Khashoggi’s murder was “obviously an extreme example,” but just one of several events that have caused real concern, Satloff said, leading the administration “to lay down the marker that for us to have the type of relationship we’d like to have, a partnership, there need to be substantial structural changes.”

Lawmakers are working to ensure there’s structural change in the relationship as well.

“It’s welcome news that the White House is releasing this info on Khashoggi that my colleagues and I have requested since his brutal murder,” Democratic Rep. Ro Khanna of California told CNN.

Khanna, a co-lead on a letter from lawmakers to the administration about Yemen, said there is “widespread support in Congress for the Biden administration to uphold their campaign promises of entirely ending military support to the Saudis and the [United Arab Emirates], which is imperative for the US to support an end to hunger in Yemen and the beginning of a political solution.”

The letter comes as two Democratic members of Congress — Reps. David Trone of Maryland and Gerry Connolly of Virginia — are expected to introduce their resolution to hold Saudi Arabia accountable for Khashoggi’s death and other human rights violations.

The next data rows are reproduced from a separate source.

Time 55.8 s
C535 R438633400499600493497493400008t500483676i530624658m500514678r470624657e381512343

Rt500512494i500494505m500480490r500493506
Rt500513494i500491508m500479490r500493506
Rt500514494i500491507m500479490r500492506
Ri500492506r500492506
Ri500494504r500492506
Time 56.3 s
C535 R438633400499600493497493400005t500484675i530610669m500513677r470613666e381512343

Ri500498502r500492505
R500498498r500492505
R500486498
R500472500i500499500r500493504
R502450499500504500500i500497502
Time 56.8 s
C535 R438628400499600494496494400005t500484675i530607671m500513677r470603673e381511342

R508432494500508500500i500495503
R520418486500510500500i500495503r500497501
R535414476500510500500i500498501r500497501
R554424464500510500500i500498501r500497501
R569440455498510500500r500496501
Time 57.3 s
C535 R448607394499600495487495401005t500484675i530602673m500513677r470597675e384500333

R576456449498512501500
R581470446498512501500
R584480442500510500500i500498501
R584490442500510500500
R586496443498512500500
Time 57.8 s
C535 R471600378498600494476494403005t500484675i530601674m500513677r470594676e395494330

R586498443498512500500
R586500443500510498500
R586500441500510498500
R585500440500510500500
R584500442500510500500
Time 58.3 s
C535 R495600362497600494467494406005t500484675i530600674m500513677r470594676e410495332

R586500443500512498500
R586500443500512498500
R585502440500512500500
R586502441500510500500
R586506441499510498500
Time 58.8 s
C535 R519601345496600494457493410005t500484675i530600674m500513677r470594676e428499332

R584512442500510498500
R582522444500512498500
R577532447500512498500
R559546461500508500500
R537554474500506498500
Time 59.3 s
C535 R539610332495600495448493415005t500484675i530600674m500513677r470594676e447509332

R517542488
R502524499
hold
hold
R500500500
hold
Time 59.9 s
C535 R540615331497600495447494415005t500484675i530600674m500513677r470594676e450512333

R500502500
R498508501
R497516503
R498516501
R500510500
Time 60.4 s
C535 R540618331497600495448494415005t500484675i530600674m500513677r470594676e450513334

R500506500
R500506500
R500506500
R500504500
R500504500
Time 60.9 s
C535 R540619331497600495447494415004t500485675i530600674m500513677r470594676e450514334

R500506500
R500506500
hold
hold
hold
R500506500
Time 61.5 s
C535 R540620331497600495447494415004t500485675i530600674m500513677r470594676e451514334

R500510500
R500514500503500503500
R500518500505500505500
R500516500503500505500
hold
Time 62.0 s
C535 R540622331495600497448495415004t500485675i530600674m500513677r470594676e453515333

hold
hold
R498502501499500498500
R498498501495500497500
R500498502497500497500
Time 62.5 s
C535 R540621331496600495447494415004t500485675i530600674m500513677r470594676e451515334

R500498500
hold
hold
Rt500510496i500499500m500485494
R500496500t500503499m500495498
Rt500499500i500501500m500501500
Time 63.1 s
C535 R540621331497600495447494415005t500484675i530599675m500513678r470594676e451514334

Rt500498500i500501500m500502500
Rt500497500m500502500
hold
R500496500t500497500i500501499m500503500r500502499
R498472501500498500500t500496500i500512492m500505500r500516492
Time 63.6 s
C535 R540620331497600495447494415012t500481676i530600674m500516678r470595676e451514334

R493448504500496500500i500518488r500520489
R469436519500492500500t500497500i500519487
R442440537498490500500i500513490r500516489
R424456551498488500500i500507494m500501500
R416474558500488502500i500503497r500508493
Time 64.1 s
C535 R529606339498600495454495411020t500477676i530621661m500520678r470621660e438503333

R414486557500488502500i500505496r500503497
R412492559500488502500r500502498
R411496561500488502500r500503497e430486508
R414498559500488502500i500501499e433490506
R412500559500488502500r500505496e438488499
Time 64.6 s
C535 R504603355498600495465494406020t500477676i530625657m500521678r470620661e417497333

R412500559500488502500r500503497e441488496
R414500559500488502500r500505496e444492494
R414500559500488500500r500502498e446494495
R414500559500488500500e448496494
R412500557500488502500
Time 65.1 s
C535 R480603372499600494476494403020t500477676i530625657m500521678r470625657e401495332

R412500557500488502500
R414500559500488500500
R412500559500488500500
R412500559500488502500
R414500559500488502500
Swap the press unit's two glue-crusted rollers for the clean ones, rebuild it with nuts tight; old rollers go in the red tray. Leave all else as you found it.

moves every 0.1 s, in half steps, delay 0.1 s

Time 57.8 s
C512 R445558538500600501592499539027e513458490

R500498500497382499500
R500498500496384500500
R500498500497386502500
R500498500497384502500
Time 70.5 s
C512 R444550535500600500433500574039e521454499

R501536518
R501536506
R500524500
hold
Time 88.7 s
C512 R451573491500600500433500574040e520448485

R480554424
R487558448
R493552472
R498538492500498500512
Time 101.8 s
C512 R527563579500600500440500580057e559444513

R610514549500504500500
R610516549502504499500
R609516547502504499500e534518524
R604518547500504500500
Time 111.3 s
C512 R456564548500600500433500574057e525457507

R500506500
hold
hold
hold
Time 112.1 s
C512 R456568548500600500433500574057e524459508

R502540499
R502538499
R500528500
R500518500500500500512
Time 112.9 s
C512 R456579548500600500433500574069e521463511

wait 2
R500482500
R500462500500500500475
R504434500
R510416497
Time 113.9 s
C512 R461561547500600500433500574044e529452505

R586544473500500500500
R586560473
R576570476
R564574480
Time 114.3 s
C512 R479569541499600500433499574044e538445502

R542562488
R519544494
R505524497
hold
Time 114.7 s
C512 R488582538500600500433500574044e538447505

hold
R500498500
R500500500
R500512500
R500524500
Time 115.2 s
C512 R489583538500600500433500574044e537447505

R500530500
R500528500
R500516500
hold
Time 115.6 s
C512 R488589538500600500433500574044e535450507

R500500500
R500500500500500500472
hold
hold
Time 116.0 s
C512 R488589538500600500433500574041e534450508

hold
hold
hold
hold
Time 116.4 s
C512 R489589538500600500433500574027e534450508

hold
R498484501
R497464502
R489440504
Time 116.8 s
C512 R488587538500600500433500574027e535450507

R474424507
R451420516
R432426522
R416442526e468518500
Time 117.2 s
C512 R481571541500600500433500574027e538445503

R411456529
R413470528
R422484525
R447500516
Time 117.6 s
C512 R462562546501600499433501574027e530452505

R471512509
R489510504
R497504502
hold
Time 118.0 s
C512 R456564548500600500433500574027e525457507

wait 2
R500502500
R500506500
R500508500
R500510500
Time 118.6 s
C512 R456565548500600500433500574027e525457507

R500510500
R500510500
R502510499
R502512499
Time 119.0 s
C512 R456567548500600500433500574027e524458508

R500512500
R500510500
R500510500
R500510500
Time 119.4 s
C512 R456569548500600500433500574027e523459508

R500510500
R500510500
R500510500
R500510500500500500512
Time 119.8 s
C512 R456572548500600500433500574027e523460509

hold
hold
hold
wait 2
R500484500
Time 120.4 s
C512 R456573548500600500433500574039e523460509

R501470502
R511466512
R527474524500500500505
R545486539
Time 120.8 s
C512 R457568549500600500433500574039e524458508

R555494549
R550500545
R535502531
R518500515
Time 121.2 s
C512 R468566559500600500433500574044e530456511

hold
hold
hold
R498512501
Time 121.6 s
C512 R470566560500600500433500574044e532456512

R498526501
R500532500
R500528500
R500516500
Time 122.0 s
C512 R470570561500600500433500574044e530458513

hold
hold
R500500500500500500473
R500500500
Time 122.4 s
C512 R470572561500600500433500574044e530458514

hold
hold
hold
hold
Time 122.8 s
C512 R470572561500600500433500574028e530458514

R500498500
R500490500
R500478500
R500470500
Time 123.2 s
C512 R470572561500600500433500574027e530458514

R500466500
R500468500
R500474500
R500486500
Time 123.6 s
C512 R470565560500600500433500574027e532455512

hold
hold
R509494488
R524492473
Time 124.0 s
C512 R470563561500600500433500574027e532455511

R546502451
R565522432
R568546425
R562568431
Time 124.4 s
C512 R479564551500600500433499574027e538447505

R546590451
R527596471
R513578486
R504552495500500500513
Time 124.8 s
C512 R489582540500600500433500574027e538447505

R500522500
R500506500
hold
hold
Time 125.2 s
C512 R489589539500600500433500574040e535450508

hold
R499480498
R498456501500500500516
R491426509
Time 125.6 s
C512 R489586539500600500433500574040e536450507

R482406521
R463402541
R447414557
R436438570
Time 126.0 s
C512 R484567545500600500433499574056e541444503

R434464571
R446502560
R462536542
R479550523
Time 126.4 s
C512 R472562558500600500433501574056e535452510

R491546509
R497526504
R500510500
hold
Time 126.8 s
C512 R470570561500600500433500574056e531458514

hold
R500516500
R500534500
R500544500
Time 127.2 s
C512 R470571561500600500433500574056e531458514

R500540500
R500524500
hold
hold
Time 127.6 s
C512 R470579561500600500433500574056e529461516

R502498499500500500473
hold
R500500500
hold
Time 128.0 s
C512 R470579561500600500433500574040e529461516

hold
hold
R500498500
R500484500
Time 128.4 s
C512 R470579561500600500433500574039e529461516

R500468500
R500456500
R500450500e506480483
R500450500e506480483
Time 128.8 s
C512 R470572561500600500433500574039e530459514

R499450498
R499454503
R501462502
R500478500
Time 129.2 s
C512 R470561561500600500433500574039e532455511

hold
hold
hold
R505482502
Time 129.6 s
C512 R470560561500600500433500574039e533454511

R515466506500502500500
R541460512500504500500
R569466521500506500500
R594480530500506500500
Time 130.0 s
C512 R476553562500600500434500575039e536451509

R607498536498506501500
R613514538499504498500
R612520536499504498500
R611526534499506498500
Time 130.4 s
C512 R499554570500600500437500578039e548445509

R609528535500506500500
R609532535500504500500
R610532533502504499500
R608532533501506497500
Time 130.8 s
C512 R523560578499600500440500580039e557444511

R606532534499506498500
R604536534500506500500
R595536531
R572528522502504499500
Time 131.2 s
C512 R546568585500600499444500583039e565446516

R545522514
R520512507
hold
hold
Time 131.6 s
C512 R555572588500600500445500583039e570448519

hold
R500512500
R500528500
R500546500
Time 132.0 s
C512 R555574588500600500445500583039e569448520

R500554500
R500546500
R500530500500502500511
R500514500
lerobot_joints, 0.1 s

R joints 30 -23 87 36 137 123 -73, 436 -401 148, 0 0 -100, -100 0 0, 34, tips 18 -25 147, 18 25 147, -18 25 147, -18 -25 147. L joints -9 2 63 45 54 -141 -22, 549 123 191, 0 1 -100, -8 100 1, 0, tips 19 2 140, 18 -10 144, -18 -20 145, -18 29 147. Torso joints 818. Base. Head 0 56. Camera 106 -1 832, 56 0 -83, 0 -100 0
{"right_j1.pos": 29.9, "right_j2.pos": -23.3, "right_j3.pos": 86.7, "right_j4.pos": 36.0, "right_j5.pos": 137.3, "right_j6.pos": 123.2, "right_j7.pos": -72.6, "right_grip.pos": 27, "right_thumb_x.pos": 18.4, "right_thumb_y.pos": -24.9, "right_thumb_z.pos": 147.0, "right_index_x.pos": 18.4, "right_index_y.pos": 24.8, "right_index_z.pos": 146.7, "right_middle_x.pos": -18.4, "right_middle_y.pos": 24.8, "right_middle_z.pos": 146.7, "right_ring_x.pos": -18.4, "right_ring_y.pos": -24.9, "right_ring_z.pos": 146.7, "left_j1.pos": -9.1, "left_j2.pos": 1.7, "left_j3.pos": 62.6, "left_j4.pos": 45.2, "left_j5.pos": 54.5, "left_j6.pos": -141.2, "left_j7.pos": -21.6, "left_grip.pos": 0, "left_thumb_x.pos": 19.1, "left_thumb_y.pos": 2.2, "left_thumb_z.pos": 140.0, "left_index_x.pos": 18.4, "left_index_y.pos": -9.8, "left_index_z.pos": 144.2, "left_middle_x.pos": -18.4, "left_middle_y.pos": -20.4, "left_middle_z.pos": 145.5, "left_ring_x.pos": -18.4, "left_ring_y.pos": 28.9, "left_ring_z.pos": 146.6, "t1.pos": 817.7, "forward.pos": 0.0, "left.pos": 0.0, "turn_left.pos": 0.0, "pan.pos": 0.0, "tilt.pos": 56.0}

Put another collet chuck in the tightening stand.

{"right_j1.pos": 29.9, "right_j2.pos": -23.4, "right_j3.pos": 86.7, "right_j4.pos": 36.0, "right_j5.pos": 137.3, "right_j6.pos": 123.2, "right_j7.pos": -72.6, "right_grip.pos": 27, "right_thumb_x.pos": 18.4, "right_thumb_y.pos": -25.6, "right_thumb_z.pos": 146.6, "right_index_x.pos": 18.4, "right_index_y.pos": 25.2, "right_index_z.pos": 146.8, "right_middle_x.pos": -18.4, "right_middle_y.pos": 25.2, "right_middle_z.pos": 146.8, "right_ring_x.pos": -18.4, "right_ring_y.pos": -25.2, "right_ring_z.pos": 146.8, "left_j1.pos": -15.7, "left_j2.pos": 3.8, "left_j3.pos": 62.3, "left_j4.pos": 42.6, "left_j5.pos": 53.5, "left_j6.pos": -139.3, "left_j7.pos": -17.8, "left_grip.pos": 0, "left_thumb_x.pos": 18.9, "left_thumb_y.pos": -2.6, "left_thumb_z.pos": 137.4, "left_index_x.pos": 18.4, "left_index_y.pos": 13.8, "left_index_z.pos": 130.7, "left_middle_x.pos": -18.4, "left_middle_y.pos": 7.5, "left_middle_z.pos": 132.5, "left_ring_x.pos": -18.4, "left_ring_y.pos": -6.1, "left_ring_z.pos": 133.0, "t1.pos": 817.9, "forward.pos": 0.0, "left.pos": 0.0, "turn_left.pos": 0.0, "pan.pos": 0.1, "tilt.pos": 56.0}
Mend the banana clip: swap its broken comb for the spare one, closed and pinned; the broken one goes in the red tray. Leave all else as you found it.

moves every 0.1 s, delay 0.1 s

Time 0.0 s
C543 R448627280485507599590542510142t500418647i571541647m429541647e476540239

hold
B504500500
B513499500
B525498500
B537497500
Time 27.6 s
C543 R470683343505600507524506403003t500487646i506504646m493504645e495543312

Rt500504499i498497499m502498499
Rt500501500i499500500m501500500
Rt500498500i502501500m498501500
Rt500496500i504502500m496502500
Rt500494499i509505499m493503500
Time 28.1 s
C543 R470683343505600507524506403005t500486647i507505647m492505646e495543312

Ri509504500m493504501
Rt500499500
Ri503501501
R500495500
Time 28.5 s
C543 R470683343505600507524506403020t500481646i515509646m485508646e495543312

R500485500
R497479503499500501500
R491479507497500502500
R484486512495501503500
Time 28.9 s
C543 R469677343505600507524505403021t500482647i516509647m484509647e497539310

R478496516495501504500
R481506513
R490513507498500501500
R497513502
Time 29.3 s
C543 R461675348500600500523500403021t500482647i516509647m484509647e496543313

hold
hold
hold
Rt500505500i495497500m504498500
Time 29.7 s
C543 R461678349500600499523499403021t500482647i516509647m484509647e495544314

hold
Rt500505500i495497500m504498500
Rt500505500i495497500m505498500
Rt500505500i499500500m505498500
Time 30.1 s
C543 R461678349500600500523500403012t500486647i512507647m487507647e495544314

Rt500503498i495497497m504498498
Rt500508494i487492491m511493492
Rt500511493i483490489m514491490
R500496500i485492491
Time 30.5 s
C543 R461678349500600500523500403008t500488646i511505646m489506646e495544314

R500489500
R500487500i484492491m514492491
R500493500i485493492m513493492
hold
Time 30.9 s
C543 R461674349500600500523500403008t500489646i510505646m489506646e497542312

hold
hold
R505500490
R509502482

The resolution will call “for significantly reduced US assistance to Saudi Arabia until the kingdom demonstrates true accountability on human rights, rule of law, and nuclear issues,” Trone said in a letter to colleagues obtained by CNN on Thursday.

It also “seeks to curtail nuclear cooperation until Saudi Arabia signs a 123 Agreement for a civil program that expressly prohibits enrichment of uranium on Saudi territory,” Trone said in the letter.

The resolution is expected to be introduced after Biden speaks with King Salman and following the release of the intelligence report.